The Guanggu Science Island is a high-tech industrial development zone, and the area is currently under construction, with low vegetation coverage and scattered plant configurations within the site. Creating a good urban green space landscape and creating a beautiful, comfortable, and ecological working and living environment would improve the quality of life of the staff and enable them to relieve stress and enhance their creativity [28]. Meanwhile, the role and status of urban green space with a carbon sink function have received more attention. Bertram et al. [29] also suggested that urban plant communities not only play a role in beautifying the landscape, but they also play a role in cooling and humidifying the environment. Urban green spaces have a large impact on both the ecological environment and human activities, so the landscape design of plant communities functioning as green space in the study area needs to be given attention.

2.2. Data Collection

Based on the field investigation, topographical, vegetation, and architectural data of the study area were compiled and summarized using a DJI Inspire II UAV, rangefinder, and a TITAN360 panoramic camera. A Testo 480 multifunctional meter was fixed at 1.50 m above the ground (this height is the average height of the human head and was chosen to observe the surrounding environment), and the temperature data of the study area and the control area were measured from 7:00 am to 19:00 pm. The average value was obtained and was used as the basis to set the temperature in the subsequent experimental space.

Plant preferences were derived through communication interviews with local residents.
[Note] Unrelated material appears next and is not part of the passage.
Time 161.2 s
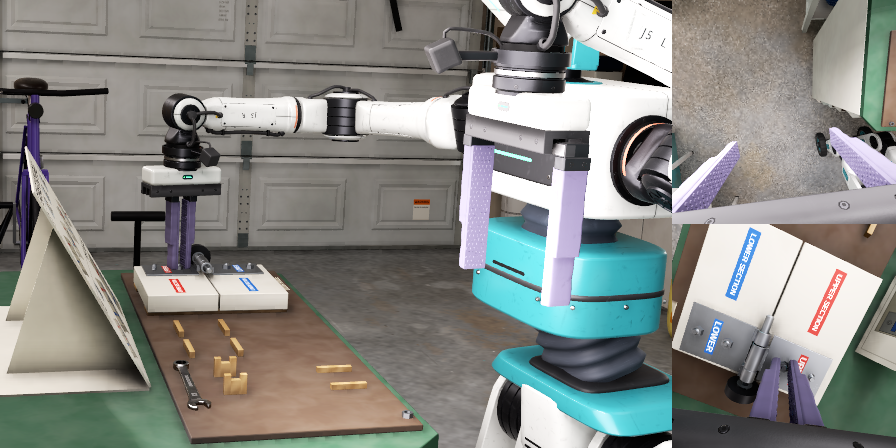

The common tree species in and around the study area were identified by combining field surveys and literature research methods, and 15 common plants and their daily carbon sequestration and oxygen release effects within a unit leaf area/single plant were summarized (

Table 1. Statistical results of the effects of carbon sequestration and oxygen release by plants.
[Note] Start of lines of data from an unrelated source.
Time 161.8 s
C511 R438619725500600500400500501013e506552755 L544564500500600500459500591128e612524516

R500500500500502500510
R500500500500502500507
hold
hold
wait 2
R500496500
Type	Species	Carbon Sequestration Per Unit Surface Area /g·m−2·d−1	Oxygen Release Per Unit Surface Area /g·m−2·d−1	Total Daily Carbon Sequestration (g·d−1)	Total Daily Carbon Dioxide Release (g·d−1)	References
Tree	Osmanthus fragrans (Thunb.) Lour.	10.58	7.70	320.04	232.76	[30]
	Cinnamomum camphora (L.) presl	9.19	6.68	445.19	323.99	[30]
	Zelkova serrata (Thunb.) Makino	5.15	3.75	270.92	197.27	[31]
	Koelreuteria paniculata	15.86	11.53	771.92	561.4	[30]
	Magnolia grandiflora L.	7.96	5.79	418.19	304.14	[32]
Shrub	Loropetalum chinense var. rubrum	5.57	5.59	110.57	110.97	[31]
	Acer palmatum Thunb.	3.43	3.00	112.79	98.65	[33]
	Rhododendron simsii Planch.	2.62	2.27	110.88	96.07	[34]
	Ligustrum quihoui Carr.	13.32	9.70	170.06	123.68	[34]
	Nandina domestica.	4.15	3.85	108.84	100.98	[34]
Grass	Cynodon dactylon (L.) Pers.	5.12	3.02	93.79	55.32	[35]
	Radix Ophiopogonis	10.05	7.31	122.01	88.75	[33]
	Axonopus compressus (Sw.) Beauv.	6.81	3.48	117.35	60.48	[35]
	Reineckea carnea (Andrews) Kunth	1.25	0.91	56.14	40.87	[33]
	Coreopsis drummondii Torr. et Gray	7.69	5.59	83.46	68.03	[36]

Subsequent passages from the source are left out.